ENT Fails To Diagnose Esophageal Cancer In Patient With Persistent Dysphagia

    ENT Expert

    This case involves an elderly female patient with a long history of acid reflux who presented with difficulty swallowing. She was referred to an ENT who ordered a barium study for dysphagia. The study showed reflux but no abnormalities and the patient was prescribed Esomeprazole. After a few months on the medication with no improvement, the ENT recommended an esophagoscopy and direct laryngoscopy, which showed no evidence of a tumor. Following the procedures, the patient continued to have nausea episodes while eating. The patient decided to see a GI who recommended an esophagogastroduodenoscopy (EGD). The test showed severe obstruction and firm narrowing at the gastroesophageal junction. A biopsy was taken at this time and revealed esophageal carcinoma stage IV.

    Question(s) For Expert Witness

    • 1. Should a patient be referred to GI instead of ENT if they have a long history of acid reflux and difficulty swallowing?
    • 2. Should an ENT have an understanding that exams would not properly evaluate gastroesophageal juncture and in what instances should an ENT either refer to a GI or evaluate the possibility of esophageal cancer?

    Expert Witness Response E-052665

    Either ENT or GI is an appropriate place to begin evaluation of swallowing complaints – I can’t fault the choice of one over the other. MBS is actually a reasonable “first pass” at ruling out mass lesions of the esophagus.
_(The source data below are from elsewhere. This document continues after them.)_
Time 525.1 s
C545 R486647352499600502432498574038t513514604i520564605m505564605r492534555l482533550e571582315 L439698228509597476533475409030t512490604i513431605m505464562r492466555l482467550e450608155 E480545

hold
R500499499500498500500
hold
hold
Acuity of further work-up such as esophagoscopy/EGD depends on nature and severity of the dysphagia, which is not well characterized above – mild sense of effortful swallowing with stable weight, no hematemesis, and no odynophagia is not nearly as concerning, for instance, as a case which included sense that foods were mechanically sticking or a case that included any of the ‘danger’ signs of weight loss, odynophagia, or hematemesis. With this in mind, it seems that work-up from MBS to ENT Esophagoscopy to GI EGD proceeded in fairly short order, all things considered – unless the patient had a very, very strong history of the ‘danger signs’ as listed above, it does not seem that things were delayed. Keep in mind, most reflux patients with mild dysphagia don’t even need EGD – again, depending on the severity of the reflux and severity of the dysphagia. Most esophageal cancers are diagnosed as advanced stage tumors.